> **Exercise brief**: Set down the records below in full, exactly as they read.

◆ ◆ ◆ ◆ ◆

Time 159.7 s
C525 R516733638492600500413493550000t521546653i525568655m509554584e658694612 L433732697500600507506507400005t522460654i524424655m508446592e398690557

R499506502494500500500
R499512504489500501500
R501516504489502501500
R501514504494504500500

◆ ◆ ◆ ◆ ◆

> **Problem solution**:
Time 159.7 s
C525 R516733638492600500413493550000t521546653i525568655m509554584e658694612 L433732697500600507506507400005t522460654i524424655m508446592e398690557

R499506502494500500500
R499512504489500501500
R501516504489502501500
R501514504494504500500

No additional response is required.